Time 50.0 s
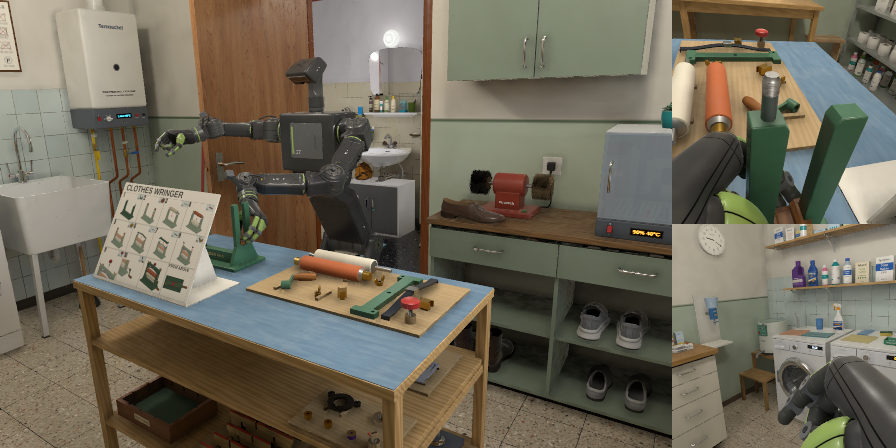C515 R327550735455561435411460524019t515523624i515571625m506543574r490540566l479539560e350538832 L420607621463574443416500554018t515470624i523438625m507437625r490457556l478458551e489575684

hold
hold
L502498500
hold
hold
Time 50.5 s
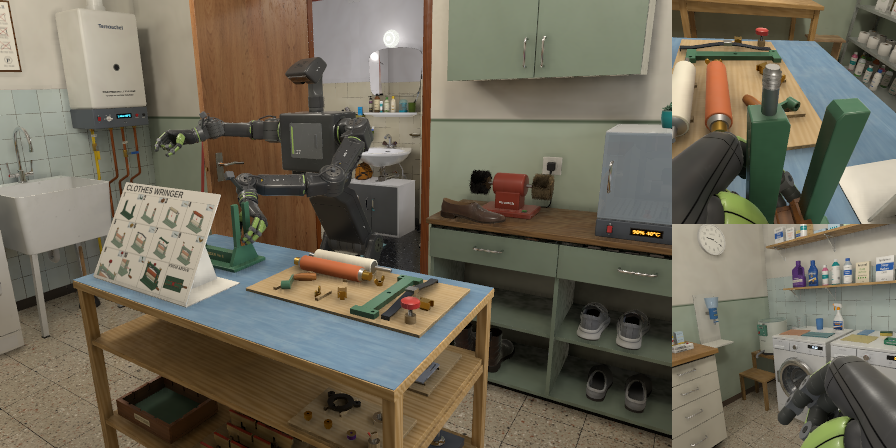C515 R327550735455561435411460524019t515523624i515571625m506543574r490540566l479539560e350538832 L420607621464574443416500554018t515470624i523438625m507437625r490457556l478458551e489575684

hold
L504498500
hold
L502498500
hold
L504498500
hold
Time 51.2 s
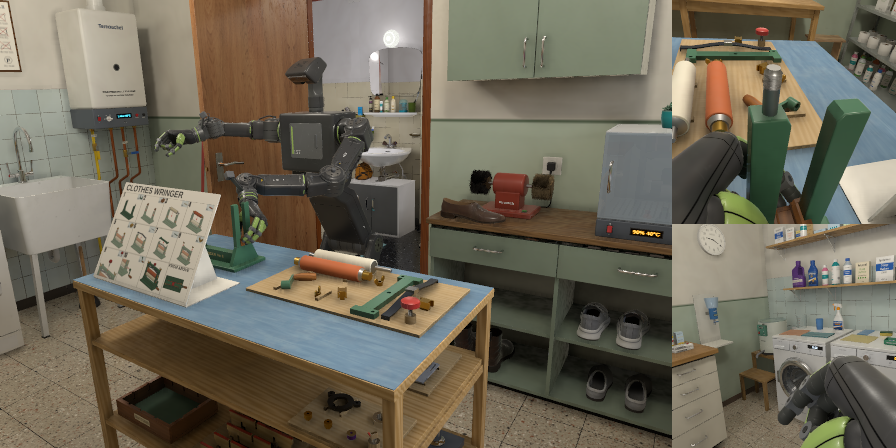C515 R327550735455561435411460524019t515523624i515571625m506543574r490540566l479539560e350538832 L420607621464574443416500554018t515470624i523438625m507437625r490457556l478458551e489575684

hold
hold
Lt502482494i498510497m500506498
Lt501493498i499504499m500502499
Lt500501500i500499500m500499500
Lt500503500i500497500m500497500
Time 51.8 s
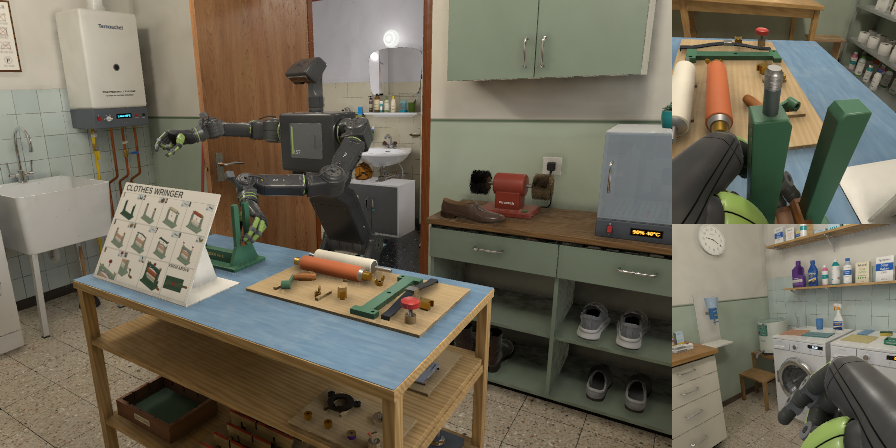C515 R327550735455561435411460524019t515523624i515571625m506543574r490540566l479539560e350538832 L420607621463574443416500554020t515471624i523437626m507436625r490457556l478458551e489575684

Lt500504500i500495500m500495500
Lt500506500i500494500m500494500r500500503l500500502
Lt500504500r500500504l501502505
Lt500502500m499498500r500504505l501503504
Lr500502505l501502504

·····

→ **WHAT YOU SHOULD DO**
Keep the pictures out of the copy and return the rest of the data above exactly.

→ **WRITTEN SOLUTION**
Time 50.0 s
C515 R327550735455561435411460524019t515523624i515571625m506543574r490540566l479539560e350538832 L420607621463574443416500554018t515470624i523438625m507437625r490457556l478458551e489575684

hold
hold
L502498500
hold
hold
Time 50.5 s
C515 R327550735455561435411460524019t515523624i515571625m506543574r490540566l479539560e350538832 L420607621464574443416500554018t515470624i523438625m507437625r490457556l478458551e489575684

hold
L504498500
hold
L502498500
hold
L504498500
hold
Time 51.2 s
C515 R327550735455561435411460524019t515523624i515571625m506543574r490540566l479539560e350538832 L420607621464574443416500554018t515470624i523438625m507437625r490457556l478458551e489575684

hold
hold
Lt502482494i498510497m500506498
Lt501493498i499504499m500502499
Lt500501500i500499500m500499500
Lt500503500i500497500m500497500
Time 51.8 s
C515 R327550735455561435411460524019t515523624i515571625m506543574r490540566l479539560e350538832 L420607621463574443416500554020t515471624i523437626m507436625r490457556l478458551e489575684

Lt500504500i500495500m500495500
Lt500506500i500494500m500494500r500500503l500500502
Lt500504500r500500504l501502505
Lt500502500m499498500r500504505l501503504
Lr500502505l501502504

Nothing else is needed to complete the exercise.